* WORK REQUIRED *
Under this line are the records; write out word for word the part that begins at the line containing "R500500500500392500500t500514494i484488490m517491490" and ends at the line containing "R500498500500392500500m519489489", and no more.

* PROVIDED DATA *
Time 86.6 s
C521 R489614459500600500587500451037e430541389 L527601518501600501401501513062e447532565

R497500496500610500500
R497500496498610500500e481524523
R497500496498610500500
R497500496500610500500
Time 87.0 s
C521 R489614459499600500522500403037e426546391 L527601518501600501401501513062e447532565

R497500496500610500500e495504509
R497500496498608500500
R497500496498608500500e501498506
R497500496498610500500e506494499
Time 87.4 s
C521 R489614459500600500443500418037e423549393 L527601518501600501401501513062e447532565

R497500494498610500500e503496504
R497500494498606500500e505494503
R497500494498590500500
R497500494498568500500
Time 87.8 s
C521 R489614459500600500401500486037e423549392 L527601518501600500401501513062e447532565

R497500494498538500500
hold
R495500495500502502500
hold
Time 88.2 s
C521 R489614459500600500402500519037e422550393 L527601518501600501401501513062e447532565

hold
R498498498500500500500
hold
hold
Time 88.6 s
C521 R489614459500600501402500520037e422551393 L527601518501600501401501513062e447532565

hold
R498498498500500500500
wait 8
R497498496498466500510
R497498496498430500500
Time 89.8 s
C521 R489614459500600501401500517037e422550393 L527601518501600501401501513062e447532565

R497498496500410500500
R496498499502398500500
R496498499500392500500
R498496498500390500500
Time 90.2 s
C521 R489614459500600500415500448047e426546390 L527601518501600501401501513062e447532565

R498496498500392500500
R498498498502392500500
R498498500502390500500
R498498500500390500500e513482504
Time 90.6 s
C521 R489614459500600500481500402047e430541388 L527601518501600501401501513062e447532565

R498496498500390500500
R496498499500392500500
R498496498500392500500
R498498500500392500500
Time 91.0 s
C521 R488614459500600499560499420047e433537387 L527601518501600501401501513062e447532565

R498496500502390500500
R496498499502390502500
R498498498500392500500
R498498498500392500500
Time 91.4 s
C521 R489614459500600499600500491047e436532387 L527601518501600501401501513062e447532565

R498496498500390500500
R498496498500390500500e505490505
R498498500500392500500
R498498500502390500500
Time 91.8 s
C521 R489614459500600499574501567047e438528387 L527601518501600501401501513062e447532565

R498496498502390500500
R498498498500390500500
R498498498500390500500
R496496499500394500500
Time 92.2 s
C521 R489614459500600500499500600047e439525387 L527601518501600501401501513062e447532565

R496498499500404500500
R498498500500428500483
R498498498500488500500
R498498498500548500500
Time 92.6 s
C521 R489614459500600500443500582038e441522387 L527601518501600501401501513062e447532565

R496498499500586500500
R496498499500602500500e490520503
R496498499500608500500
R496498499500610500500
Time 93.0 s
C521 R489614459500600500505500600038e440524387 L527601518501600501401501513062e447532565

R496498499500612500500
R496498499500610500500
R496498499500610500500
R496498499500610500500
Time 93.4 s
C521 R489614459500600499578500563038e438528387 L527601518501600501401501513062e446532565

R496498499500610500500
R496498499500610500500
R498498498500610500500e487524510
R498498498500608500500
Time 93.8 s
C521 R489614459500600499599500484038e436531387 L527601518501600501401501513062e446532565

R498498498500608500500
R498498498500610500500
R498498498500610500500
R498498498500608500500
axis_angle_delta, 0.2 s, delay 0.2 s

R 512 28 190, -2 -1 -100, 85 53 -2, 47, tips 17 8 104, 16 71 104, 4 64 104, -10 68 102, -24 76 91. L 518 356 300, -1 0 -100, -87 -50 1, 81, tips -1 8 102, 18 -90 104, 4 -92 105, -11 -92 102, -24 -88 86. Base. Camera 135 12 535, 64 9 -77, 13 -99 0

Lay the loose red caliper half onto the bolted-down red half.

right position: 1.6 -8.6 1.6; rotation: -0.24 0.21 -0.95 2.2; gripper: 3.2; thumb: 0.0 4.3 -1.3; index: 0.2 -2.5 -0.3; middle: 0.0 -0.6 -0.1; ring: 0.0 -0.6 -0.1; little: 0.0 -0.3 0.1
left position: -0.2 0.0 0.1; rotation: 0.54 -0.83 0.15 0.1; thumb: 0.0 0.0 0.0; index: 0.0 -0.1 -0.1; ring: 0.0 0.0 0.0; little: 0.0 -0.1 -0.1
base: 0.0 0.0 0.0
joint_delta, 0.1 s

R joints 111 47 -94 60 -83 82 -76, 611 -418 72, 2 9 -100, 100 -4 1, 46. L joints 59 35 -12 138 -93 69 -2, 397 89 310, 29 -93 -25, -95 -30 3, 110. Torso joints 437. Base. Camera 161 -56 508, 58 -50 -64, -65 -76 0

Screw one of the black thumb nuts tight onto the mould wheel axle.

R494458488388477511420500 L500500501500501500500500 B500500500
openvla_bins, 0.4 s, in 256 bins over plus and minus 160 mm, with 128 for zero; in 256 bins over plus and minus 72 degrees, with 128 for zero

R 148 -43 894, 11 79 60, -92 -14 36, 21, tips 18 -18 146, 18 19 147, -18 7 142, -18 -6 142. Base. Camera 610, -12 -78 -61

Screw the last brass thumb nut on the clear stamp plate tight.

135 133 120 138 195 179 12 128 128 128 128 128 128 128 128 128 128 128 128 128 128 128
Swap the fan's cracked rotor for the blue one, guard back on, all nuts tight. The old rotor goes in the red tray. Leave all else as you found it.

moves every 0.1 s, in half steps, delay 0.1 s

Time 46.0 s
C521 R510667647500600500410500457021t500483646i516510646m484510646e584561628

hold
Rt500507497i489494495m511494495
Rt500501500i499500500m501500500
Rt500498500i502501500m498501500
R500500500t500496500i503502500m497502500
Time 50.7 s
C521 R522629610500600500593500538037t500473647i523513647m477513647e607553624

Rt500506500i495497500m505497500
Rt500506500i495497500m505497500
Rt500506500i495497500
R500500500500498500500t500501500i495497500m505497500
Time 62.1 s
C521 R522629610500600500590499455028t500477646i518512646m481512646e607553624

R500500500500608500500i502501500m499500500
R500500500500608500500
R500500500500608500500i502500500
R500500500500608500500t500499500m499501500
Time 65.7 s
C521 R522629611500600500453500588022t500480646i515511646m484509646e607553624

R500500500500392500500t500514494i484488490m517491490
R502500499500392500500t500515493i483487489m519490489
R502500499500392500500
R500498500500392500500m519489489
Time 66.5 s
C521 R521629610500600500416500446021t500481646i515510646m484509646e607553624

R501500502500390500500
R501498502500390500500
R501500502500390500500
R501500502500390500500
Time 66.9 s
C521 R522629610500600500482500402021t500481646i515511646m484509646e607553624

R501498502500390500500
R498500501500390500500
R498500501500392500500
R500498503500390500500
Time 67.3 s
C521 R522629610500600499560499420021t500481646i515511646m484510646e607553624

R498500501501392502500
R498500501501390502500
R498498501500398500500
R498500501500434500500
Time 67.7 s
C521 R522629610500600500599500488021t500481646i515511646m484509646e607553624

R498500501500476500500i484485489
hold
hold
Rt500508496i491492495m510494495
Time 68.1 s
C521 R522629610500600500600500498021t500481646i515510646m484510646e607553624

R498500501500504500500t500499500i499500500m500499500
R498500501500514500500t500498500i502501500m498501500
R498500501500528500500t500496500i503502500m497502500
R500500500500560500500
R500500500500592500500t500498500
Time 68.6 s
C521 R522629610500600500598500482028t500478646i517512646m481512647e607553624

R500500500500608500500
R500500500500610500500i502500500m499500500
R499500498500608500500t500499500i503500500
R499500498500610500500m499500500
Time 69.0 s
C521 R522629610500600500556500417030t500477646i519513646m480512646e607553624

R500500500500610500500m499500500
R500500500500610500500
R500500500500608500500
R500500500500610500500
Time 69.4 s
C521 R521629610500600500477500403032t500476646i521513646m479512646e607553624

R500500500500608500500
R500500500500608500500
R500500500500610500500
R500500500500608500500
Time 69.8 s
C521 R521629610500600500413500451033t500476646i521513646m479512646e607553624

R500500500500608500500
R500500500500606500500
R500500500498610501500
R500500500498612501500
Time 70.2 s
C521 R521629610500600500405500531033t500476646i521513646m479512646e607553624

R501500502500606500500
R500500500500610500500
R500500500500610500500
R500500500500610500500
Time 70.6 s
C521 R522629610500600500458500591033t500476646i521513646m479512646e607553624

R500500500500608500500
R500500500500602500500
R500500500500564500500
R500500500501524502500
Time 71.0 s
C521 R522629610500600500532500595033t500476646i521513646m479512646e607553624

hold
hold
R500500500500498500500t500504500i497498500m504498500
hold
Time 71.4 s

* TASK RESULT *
R500500500500392500500t500514494i484488490m517491490
R502500499500392500500t500515493i483487489m519490489
R502500499500392500500
R500498500500392500500m519489489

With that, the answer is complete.